Given the above discussion, we see that the interpretation of mid-latitude detections (regions A to G in Figure 6A) as surface frost can be discarded. In contrast, the detections in the regions B, C and, D fall in the Aphelion season, i.e., L_S~60–160°. During this season, the Aphelion Cloud Belt occurs every year at low latitudes. Therefore, these regions could be suitable for ACB detections. Moreover, in Figure 6A, we can also see many detections present at high latitudes (above 40°N and below 30°S in MY34-35) which relate to another important atmospheric structure, the Polar Hood. We hence decide to verify the cloud hypothesis in the next section by selecting specific regions where clouds are expected to be present by general circulation models or have been observed by other instruments.
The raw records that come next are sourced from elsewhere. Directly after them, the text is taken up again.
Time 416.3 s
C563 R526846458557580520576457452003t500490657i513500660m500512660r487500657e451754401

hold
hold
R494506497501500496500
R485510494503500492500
4.2. Water Ice Cloud Detection

As already mentioned in the previous section, Figure 6A presents high FCI values even outside the red regions 1, 2 and, 3. In the Northern hemisphere, they are found above latitude 40°N. Moreover, we observe high values in the Southern hemisphere, mainly before L_S 180° (MY34) and around L_S 90° (MY35), in addition to the scattered detections at mid-latitudes (see Section 4.1). In this section, we verify the possibility to spot potential clouds using the FCI. To this extent, we highlight new regions of interest in which the detections are spotted (see the regions H to O in Figure 6). As we can observe, for the regions H to O in Figure 6b, the LTST mainly concentrates in a range of about 2 h around noon. Nevertheless, early detections exist in region L (see at L_S 90° and 164° and latitudes around 50°N), with a 7:13 LTST and 8:45 LTST respectively. MCD simulations always predict surface temperatures higher than 197K and are, therefore, inconsistent with the presence of frost. For this reason, we suggest that the detections are related to atmospheric ice (see Section 3). However, it is important to keep in mind that this region may lead to surface effect residues present in the results (see Section 4 and Section 4.3 for more details).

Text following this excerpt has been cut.